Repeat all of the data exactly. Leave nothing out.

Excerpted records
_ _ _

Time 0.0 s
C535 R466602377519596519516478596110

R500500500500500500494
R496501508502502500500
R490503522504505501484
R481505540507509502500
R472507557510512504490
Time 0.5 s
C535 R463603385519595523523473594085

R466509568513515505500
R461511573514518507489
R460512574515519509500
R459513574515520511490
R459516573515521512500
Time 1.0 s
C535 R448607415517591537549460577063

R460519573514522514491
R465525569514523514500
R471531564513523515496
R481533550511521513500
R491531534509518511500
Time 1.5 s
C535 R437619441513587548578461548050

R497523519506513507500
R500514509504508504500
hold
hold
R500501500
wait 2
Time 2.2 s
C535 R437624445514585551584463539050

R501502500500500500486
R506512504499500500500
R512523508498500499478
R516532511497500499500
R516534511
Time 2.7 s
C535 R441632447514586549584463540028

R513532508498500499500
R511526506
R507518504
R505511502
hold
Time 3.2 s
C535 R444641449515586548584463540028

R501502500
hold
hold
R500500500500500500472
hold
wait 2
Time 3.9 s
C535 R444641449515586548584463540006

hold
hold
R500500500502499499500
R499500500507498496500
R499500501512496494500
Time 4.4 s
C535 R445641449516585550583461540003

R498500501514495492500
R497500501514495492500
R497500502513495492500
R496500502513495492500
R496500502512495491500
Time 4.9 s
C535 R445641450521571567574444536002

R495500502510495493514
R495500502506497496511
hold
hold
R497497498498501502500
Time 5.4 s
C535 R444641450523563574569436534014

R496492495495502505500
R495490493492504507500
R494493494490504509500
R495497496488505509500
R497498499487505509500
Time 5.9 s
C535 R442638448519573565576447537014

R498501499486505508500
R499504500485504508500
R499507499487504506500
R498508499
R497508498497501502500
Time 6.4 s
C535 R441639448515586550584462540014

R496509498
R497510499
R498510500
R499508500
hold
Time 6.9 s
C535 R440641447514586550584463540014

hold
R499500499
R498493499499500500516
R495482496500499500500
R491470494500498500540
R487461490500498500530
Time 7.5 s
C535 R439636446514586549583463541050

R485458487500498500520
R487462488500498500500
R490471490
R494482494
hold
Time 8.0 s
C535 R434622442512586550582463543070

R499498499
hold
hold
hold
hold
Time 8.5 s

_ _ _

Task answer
Time 0.0 s
C535 R466602377519596519516478596110

R500500500500500500494
R496501508502502500500
R490503522504505501484
R481505540507509502500
R472507557510512504490
Time 0.5 s
C535 R463603385519595523523473594085

R466509568513515505500
R461511573514518507489
R460512574515519509500
R459513574515520511490
R459516573515521512500
Time 1.0 s
C535 R448607415517591537549460577063

R460519573514522514491
R465525569514523514500
R471531564513523515496
R481533550511521513500
R491531534509518511500
Time 1.5 s
C535 R437619441513587548578461548050

R497523519506513507500
R500514509504508504500
hold
hold
R500501500
wait 2
Time 2.2 s
C535 R437624445514585551584463539050

R501502500500500500486
R506512504499500500500
R512523508498500499478
R516532511497500499500
R516534511
Time 2.7 s
C535 R441632447514586549584463540028

R513532508498500499500
R511526506
R507518504
R505511502
hold
Time 3.2 s
C535 R444641449515586548584463540028

R501502500
hold
hold
R500500500500500500472
hold
wait 2
Time 3.9 s
C535 R444641449515586548584463540006

hold
hold
R500500500502499499500
R499500500507498496500
R499500501512496494500
Time 4.4 s
C535 R445641449516585550583461540003

R498500501514495492500
R497500501514495492500
R497500502513495492500
R496500502513495492500
R496500502512495491500
Time 4.9 s
C535 R445641450521571567574444536002

R495500502510495493514
R495500502506497496511
hold
hold
R497497498498501502500
Time 5.4 s
C535 R444641450523563574569436534014

R496492495495502505500
R495490493492504507500
R494493494490504509500
R495497496488505509500
R497498499487505509500
Time 5.9 s
C535 R442638448519573565576447537014

R498501499486505508500
R499504500485504508500
R499507499487504506500
R498508499
R497508498497501502500
Time 6.4 s
C535 R441639448515586550584462540014

R496509498
R497510499
R498510500
R499508500
hold
Time 6.9 s
C535 R440641447514586550584463540014

hold
R499500499
R498493499499500500516
R495482496500499500500
R491470494500498500540
R487461490500498500530
Time 7.5 s
C535 R439636446514586549583463541050

R485458487500498500520
R487462488500498500500
R490471490
R494482494
hold
Time 8.0 s
C535 R434622442512586550582463543070

R499498499
hold
hold
hold
hold
Time 8.5 s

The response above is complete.